Pose estimation software, such as OpenPose [49] and DeepLabCut [50], help to overcome the limitations associated with human manual assessment. The software can identify specific points on the body in each frame of a video, generating time-series data that follows patient movement during the completion of a task. With consideration given to standardization of capture, this data can be analysed to look at features of interest for each study, such as the pattern of trajectory, or smoothness, of a limb; the range of movement, either desired or involuntary (e.g., compensatory or supportive); and symmetry of movement or ability.

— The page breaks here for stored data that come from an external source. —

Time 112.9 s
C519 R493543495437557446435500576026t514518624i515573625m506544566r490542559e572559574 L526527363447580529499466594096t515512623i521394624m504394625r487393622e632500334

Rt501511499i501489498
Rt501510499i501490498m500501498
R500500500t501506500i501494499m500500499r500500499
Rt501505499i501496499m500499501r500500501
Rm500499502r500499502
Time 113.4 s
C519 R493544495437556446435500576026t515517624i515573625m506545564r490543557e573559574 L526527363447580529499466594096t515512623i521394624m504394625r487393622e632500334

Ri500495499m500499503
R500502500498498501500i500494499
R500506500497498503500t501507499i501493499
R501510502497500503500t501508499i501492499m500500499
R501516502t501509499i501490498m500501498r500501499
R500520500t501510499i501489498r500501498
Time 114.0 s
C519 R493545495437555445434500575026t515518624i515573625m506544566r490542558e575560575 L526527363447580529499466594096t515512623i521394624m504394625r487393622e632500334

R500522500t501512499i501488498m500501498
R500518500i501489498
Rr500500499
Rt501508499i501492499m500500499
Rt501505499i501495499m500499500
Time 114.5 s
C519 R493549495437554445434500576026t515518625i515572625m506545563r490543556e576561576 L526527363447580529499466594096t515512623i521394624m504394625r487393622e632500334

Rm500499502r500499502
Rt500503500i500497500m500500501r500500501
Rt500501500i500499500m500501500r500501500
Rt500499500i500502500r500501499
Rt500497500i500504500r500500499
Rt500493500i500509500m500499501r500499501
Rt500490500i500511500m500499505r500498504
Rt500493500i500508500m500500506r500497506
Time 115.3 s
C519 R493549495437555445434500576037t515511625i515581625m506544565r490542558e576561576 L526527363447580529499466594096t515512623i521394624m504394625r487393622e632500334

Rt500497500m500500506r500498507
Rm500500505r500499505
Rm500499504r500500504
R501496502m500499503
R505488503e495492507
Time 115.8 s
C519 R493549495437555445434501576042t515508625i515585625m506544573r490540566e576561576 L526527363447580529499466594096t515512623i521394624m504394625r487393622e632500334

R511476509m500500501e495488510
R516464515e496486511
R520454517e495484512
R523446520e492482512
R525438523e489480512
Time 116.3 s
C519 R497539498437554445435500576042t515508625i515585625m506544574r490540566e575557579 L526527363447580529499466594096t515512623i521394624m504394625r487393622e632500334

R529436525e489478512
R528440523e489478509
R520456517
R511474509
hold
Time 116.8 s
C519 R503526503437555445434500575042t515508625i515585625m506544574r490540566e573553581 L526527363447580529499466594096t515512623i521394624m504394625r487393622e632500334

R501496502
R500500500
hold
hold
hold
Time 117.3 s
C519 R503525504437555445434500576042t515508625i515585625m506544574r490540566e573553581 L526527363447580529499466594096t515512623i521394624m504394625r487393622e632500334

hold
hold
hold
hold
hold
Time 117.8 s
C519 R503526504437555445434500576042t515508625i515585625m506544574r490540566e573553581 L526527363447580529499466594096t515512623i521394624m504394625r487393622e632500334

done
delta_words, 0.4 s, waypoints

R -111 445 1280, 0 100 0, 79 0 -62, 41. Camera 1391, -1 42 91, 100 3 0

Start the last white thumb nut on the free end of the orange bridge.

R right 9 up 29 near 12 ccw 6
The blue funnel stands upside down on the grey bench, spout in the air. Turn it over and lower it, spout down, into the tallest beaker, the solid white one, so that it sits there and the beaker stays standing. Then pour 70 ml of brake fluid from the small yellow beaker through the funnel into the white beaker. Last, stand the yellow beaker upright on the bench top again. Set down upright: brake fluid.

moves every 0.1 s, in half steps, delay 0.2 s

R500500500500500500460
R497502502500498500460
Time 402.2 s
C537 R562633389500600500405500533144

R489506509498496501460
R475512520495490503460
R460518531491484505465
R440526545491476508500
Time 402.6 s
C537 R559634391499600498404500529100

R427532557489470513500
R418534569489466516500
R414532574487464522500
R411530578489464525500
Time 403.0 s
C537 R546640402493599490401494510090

In addition to the raw, positional data, this computer vision approach allows the extraction of objective, numerical measures from videos, beyond what is possible by visual assessment alone.

Machine learning (ML) techniques can further enhance the level of information that may be extracted from videos and provides an assessment that is stable over time and not prone to the issues of inter-rater reliability [51].

Conclusion: Lessons Learnt and the Role of Technology in Rare Disease Drug Development

Examples to date illustrate the potential of widely available technologies such as video recordings in rare disease drug development. Assessment tools using videos have been considered as valuable by the authorities to illustrate the importance of how the patients function as clinically significant endpoints that supported various drug approvals.

Moreover, the evolution of digital tools, connected devices, and other capabilities will allow exploration of new ways of measuring patients’ functioning and feelings more accurately in their daily lives beyond the traditional video assessment tools. New endpoints that capitalize on digital tools, and software and hardware that can more precisely measure function, among others, can not only support modern solutions to existing rare diseases but might also be essential to design and develop new scales that are tailored to rare diseases that are multi-symptomatic and have different expressions, from physical aspects (e.g., gait, as outlined above) to other patient-reported symptoms (e.g., that might impact quality of life).

Early planning of these endpoints with video recordings in the clinical development plan should also be considered. This will facilitate the finalization of the protocol design, ensure a strong analysis plan, and allow certain limitations to be taken into account. In particular, both the video recordings and the analysis should occur in a standardized manner where possible. Training as well as remote support will be essential in this regard to support home assessments in decentralized clinical trials. Overall, this will allow for more patient-centric clinical trials, which will be a major drive to support recruitment and retention, especially in rare and neurodegenerative diseases.

Novel assessment tools such as video technology can capture how a patient functions and also provide meaningful endpoints in rare disease development.

Video technology allows for clinical outcome assessments to be captured at home as well as in hospitals, reducing the burden of travel to sites.

Early planning to validate the approach with regulators is essential to allow for standardized data collection and alignment with real-world evidence.